Yeah, I think you have to disaggregate the orders from the shipments. Like we've said many times in the past, we're focused on making sure that our early customers are successful and that we don't get too far ahead of ourselves with placements. The focus right now is on the customer and the early success of those first placements.
I guess I'll just add that, in our experience, demand is not a problem here. We've said that before, and that has been continuously validated what we're seeing in the market.
Mm-hmm. How about the supply side? Are you gonna be constrained in terms of, you know, manufacturing capacity?
Well, we're doing everything we can to mitigate that. You know, just looking over the past couple years, not just that product, but all products, there's been things that have popped up that our teams have been able to manage. We've done a lot of things like, you know, buying ahead inventory. We've done that for Xenium as well. So, you know, we're controlling, what we can control. Again, the environment is still unpredictable.
Great. A reminder for the audience, if you have a question, you can submit it through the digital conference book. There's also a mic going around the room, so don't be shy to raise your hand if you have a question. Maybe stepping back and looking at a bigger picture, you've highlighted the synergistic nature of having all three platforms in your portfolio, and you actually gave a very good example of customers using all three platforms in a very complementary way in your recent analyst day.
I'm just curious, you know, as you look across your current customer base of, I think, over 4,000 customers, how many of them or what types of customers would have the kind of use cases that would require the deployment of all three platforms? And how many would, you know, more likely to focus on just one platform? I know obviously, you know, heme versus solid tumor is a clear distinction, but maybe you could give us more nuanced color regarding, you know, other factors like biopharma versus academic or other use cases?
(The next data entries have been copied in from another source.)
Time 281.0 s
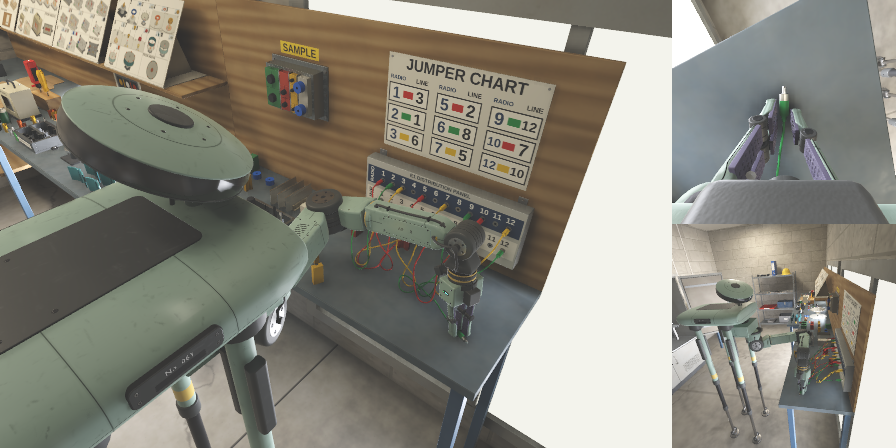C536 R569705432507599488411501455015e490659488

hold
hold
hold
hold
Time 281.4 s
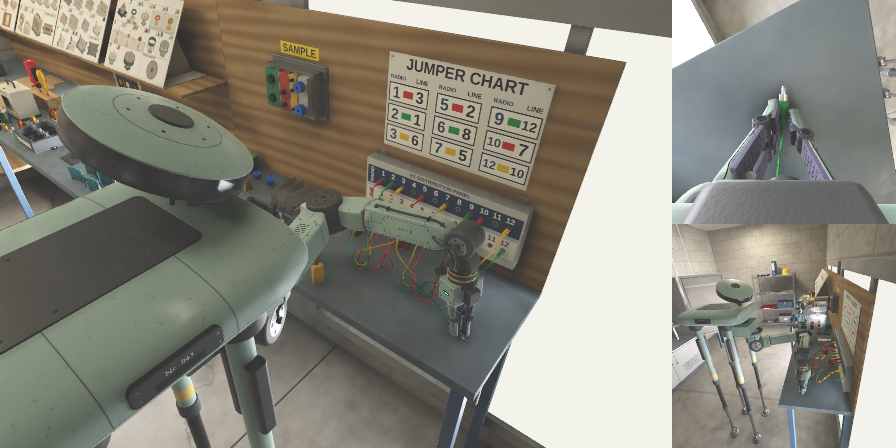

Yeah, I mean, we'll have to see how it plays out. Certainly our initial core customer base, a lot of our sort of genomics and technology-oriented people, I think they will be naturally predisposed over towards having all three because they can most naturally take advantage of all three platforms and can think of the use cases most readily. Kind of as we expand into more other kinds of customers, I do see there's some potential of sort of some amount of splintering where some customers, in particular on the spatial side, might be keen to, you know, kind of work with tissues and not have to go through the sort of the dissociation route. We'll have to see. It's not yet the case so far.
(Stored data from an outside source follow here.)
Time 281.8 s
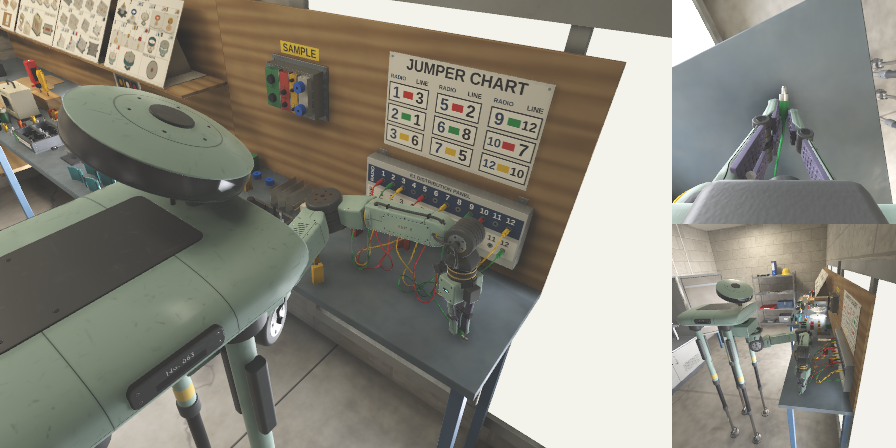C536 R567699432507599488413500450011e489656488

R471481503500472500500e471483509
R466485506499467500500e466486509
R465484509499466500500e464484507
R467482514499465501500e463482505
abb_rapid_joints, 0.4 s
We do think that, you know, spatial has a lot of potential to bring in new customers kind of into the fold as well. It has potentially sort of the effect of like, once you start measuring, we've seen this already happen, once you start kind of running your spatial experiments, you then actually naturally start asking questions like, "Well, okay, like what can I learn more about those cells?" That leads you down toward the single-cell route. I think it can sort of go both ways.
Got it. Great. I know there's been a lot of question on, you know, whether Xenium is going to cannibalize Visium. I think I can fully appreciate that the two platforms will be more complementary, at least in the near term. I think the more interesting question is what is the relative relationship between Xenium and Chromium in the long term, right? Both can deliver, you know, especially with Visium HD, both can cover whole single-cell resolution, both cover whole transcriptome. How will customers choose whether to use Visium HD when it comes versus Chromium for that initial state step in that discovery process?
Yeah. It's an interesting question, and some of the answers just, you just have to kind of admit that no one really in the universe yet knows the answers to those questions because it's an intersection of like science and technology with some un-fundamental unknowns over there. We do... I mean, there are some elements, some ways in which the Chromium approach is actually like really, really attractive 'cause it allows you to kind of achieve a census of your cell states in a very efficient way. Oftentimes, you don't need to sample, you know, 2 million cells to determine what cell exists in your sample, and doing 10,000, for example, or 100,000 is plenty, and Chromium is very efficient in doing that.
If you think in terms of experiments where you need the census of the cells, and especially if you want to, you know, to go really deep in terms of profiling immunes, immune receptors or some other kind of really intricate features, Chromium can be really, really powerful, and is likely to stay here for a long, long time as the kind of workhorse for those kinds of experiments, very much complementary to what people are doing.
Mm-hmm.
-with Visium HD or other approaches.
Mm-hmm. Okay. I know you're very excited about Xenium. As you launch and, you know, put your sales and marketing focus on that platform, how are you managing kind of, you know, the balancing of all three platforms in your portfolio? How do you manage the risk of, you know, not distracting your sales force away from, you know, sales of the Chromium platform?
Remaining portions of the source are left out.